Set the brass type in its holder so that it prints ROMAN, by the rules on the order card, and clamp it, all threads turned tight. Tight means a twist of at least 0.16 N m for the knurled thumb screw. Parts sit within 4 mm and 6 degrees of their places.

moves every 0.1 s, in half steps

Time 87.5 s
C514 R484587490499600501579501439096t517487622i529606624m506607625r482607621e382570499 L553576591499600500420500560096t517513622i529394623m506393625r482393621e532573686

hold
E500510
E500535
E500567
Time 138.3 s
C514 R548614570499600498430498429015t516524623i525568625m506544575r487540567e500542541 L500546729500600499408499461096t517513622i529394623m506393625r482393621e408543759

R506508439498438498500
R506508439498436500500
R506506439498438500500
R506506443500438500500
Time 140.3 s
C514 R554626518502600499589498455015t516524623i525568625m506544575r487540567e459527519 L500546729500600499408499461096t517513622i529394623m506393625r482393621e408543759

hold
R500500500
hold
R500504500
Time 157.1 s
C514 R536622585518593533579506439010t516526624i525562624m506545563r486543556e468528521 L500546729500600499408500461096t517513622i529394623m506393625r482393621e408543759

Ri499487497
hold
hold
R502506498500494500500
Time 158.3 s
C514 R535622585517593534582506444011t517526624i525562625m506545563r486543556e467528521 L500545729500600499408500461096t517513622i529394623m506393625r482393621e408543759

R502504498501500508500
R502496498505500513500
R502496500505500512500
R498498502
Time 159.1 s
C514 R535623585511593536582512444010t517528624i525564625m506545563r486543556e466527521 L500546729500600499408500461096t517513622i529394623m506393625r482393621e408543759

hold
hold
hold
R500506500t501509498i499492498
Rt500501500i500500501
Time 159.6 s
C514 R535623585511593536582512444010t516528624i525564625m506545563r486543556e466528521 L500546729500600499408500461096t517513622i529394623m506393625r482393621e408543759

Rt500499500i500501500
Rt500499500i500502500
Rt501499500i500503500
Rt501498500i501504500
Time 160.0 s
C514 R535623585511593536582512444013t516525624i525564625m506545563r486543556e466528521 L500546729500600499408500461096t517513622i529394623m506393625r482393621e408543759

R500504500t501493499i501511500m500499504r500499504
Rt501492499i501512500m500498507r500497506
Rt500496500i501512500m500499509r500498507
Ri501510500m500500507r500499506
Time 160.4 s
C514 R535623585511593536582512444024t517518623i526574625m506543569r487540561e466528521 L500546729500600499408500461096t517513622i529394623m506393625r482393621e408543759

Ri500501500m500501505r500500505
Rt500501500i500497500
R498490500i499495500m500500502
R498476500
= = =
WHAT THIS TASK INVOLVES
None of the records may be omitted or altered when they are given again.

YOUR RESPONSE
Set the brass type in its holder so that it prints ROMAN, by the rules on the order card, and clamp it, all threads turned tight. Tight means a twist of at least 0.16 N m for the knurled thumb screw. Parts sit within 4 mm and 6 degrees of their places.

moves every 0.1 s, in half steps

Time 87.5 s
C514 R484587490499600501579501439096t517487622i529606624m506607625r482607621e382570499 L553576591499600500420500560096t517513622i529394623m506393625r482393621e532573686

hold
E500510
E500535
E500567
Time 138.3 s
C514 R548614570499600498430498429015t516524623i525568625m506544575r487540567e500542541 L500546729500600499408499461096t517513622i529394623m506393625r482393621e408543759

R506508439498438498500
R506508439498436500500
R506506439498438500500
R506506443500438500500
Time 140.3 s
C514 R554626518502600499589498455015t516524623i525568625m506544575r487540567e459527519 L500546729500600499408499461096t517513622i529394623m506393625r482393621e408543759

hold
R500500500
hold
R500504500
Time 157.1 s
C514 R536622585518593533579506439010t516526624i525562624m506545563r486543556e468528521 L500546729500600499408500461096t517513622i529394623m506393625r482393621e408543759

Ri499487497
hold
hold
R502506498500494500500
Time 158.3 s
C514 R535622585517593534582506444011t517526624i525562625m506545563r486543556e467528521 L500545729500600499408500461096t517513622i529394623m506393625r482393621e408543759

R502504498501500508500
R502496498505500513500
R502496500505500512500
R498498502
Time 159.1 s
C514 R535623585511593536582512444010t517528624i525564625m506545563r486543556e466527521 L500546729500600499408500461096t517513622i529394623m506393625r482393621e408543759

hold
hold
hold
R500506500t501509498i499492498
Rt500501500i500500501
Time 159.6 s
C514 R535623585511593536582512444010t516528624i525564625m506545563r486543556e466528521 L500546729500600499408500461096t517513622i529394623m506393625r482393621e408543759

Rt500499500i500501500
Rt500499500i500502500
Rt501499500i500503500
Rt501498500i501504500
Time 160.0 s
C514 R535623585511593536582512444013t516525624i525564625m506545563r486543556e466528521 L500546729500600499408500461096t517513622i529394623m506393625r482393621e408543759

R500504500t501493499i501511500m500499504r500499504
Rt501492499i501512500m500498507r500497506
Rt500496500i501512500m500499509r500498507
Ri501510500m500500507r500499506
Time 160.4 s
C514 R535623585511593536582512444024t517518623i526574625m506543569r487540561e466528521 L500546729500600499408500461096t517513622i529394623m506393625r482393621e408543759

Ri500501500m500501505r500500505
Rt500501500i500497500
R498490500i499495500m500500502
R498476500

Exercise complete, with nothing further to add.